Да разве Ждану было жаль именно несостоявшегося капитана? Скорее всего, он сожалел о том, что всё случилось именно так, а не иначе. Он сопереживал маленькой девушке, потому, что ей было не суждено увлечь Мышалого чем-то по-настоящему надёжным и земным, сожалел о том, что у того оказалось чёрствое сердце, неспособное любить, жалел неполноводную коричневую реку, в чьи воды никогда не зайдут большие морские суда, жалел утлые щитовые домики за их нескладность, за ветхость и неуют. Ждан никогда раньше не смотрел на вещи настолько узко и однобоко, с позиции одного лишь чувства, поскольку такой взгляд не только не позволяет верно оценить ситуацию, но и не даёт возможности помочь, деятельно поддержать, что-нибудь изменить. А художник, тем более, должен непременно находиться вовне, на некотором удалении, и не поддаваться стихии и хаосу блуждающих чувств, оставляя холодным разум и спокойной душу. Иначе можно будет навсегда забыть об объективности. Только не надо думать, что такая невовлечённость и обособленность предполагает равнодушие и безразличие. Скорее напротив, требует сверхчувственности, когда необходимо понимать людей и видеть идеи вещей, разговаривая с ними со всеми на их же языке, но не подходя к ним слишком близко, так близко, чтобы ничего из того, что принадлежит им, не стало невзначай принадлежать тебе. Как часто ранимая и чувствительная душа губит своим состраданием и неосмотрительной жалостью и себя, и того, к кому обращено её сочувствие. И как же прав был его учитель, когда говорил, что для верного представления о чём-либо необходимо отойти на расстояние, равное утроенной величине выбранного объекта. Сделать такое необходимо как внутри, в своей душе, где расстояния отмеряются согласно силе произведённого впечатления, так и снаружи. Сложно сказать насколько, благодаря таким правилам, он сумел приблизиться к истине, но картины его навсегда запоминались теми, кому случалось их видеть.
Эти картины были похожи на воспоминания, причём всякий был готов признать их своими, так как у каждого в глубине памяти блестят голубые озёра, пламенеют стремительными лепестками огненные цветы, упираются в небо изумрудные кроны, поддерживая там густую синеву или тяжёлые облака, до краёв наполненные радугами и дождями.
Формы на его холстах рассыпались, превращаясь в сложную мозаику бесчисленных светоносных плоскостей, и снова собирались в плотные причудливые объёмы с немногочисленными деталями, достраиваемые по преимуществу за счёт нашего собственного воображения. Именно такую же природу имеют и воспоминания, когда воображение дополняет утраченные фрагменты прошлого праздничным мерцанием несбывшегося, высветляет тона, делая безупречными и приподнятыми подзабытые лица вместе с исчезнувшими в вязкой глубине времени событиями, наполняет смазанные и неопределённые тени минувшего ярким витражным светом нашей далёкой мечты.

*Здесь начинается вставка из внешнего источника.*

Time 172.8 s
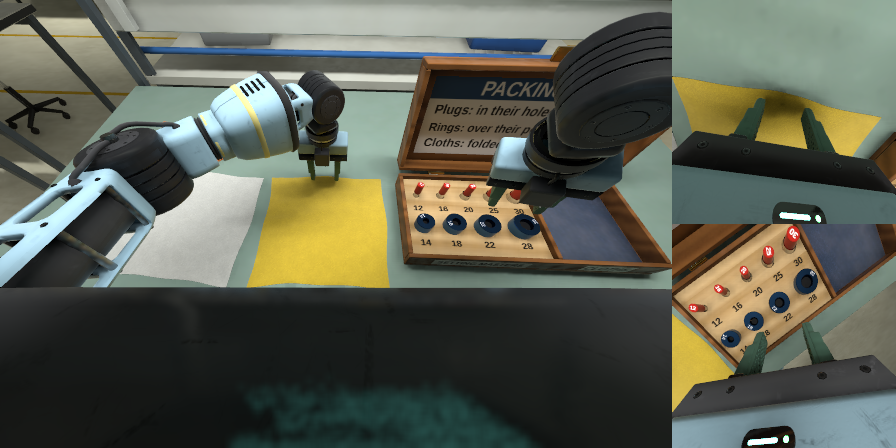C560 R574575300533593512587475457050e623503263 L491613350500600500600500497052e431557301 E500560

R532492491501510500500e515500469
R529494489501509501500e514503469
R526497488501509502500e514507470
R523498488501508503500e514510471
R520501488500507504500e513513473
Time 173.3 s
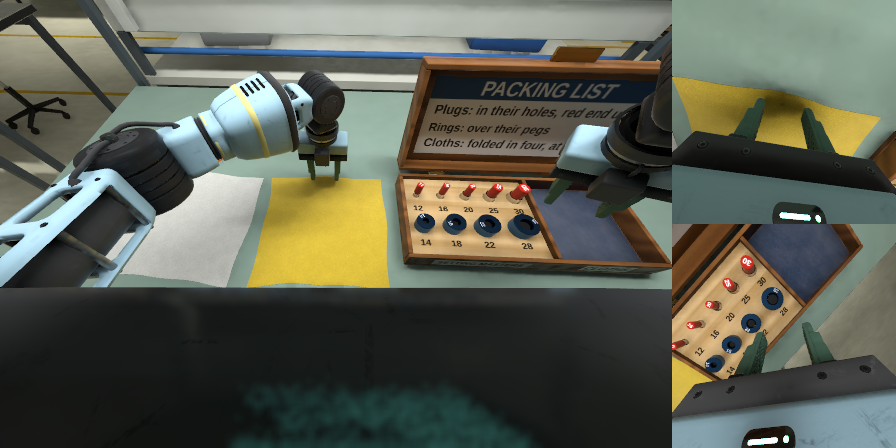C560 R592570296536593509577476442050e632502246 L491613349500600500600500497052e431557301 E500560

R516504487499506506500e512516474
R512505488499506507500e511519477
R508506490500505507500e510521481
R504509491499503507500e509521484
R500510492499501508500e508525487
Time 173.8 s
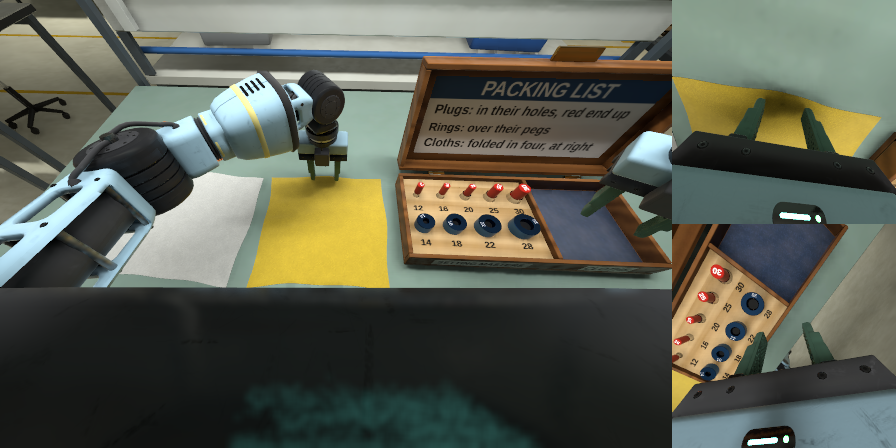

Ждан много раз слышал о врачующих свойствах картин, но никогда не думал об этой стороне живописи, считая такой подход к ней разновидностью шарлатанства. Но вспоминая работы учителя и проникаясь их спокойствием и глубиной, Ждан ощущал, как разительно смещались акценты его восприятия: становилось неразличимым всё то, что находилось вблизи, и напротив, открывалось дальнее, большое, не затенённое ничем мгновенным, случайным и ложным. Хотелось смотреть вперёд, в далекий внутренний горизонт, вглядываться в явленные там текучие формы то ли прошлого, то ли будущего. Туда, где неопределимыми были как время, так и сами события. А обиды, сожаления, досадные недоразумения оставались где-то снаружи, вне предложенного сюжета, они гасли и таяли, теряясь в этой величественной симфонии красок и форм.
Никто и никогда не оспаривал того, что внутри каждого сокрыт такой же необозримый космос, как и снаружи. Но часто ли мы задумываемся об этом? Нет, конечно! Наверное, задумываемся только тогда, когда обнаруживаем в себе нечто, нарушающее привычное течение жизни. У Ждана такое случилось внезапно, необъяснимо как пришло с нелепым фатальным нестроением, когда неистребимое беспокойство, глупая беспричинная жалость, бесконечные экскурсы в прошлое не оставляли его память и душу, и сам он больше напоминал хозяина неподвижного корабля с тревожными и чуткими к любому неблагополучию пассажирами. Только уже не Глокен, а он сам раскачивал тяжёлое нескладное судно, дул на безжизненный штандарт и крутил бесполезный штурвал, чтобы, разогнав свой корабль, скорее дотянуть до заветной земли и избавиться от странных пассажиров – людей в зэковских ватниках, серых ушанках, глядящих в него одинаковыми лицами с радужными глазами, лучистыми, как розовый перламутр.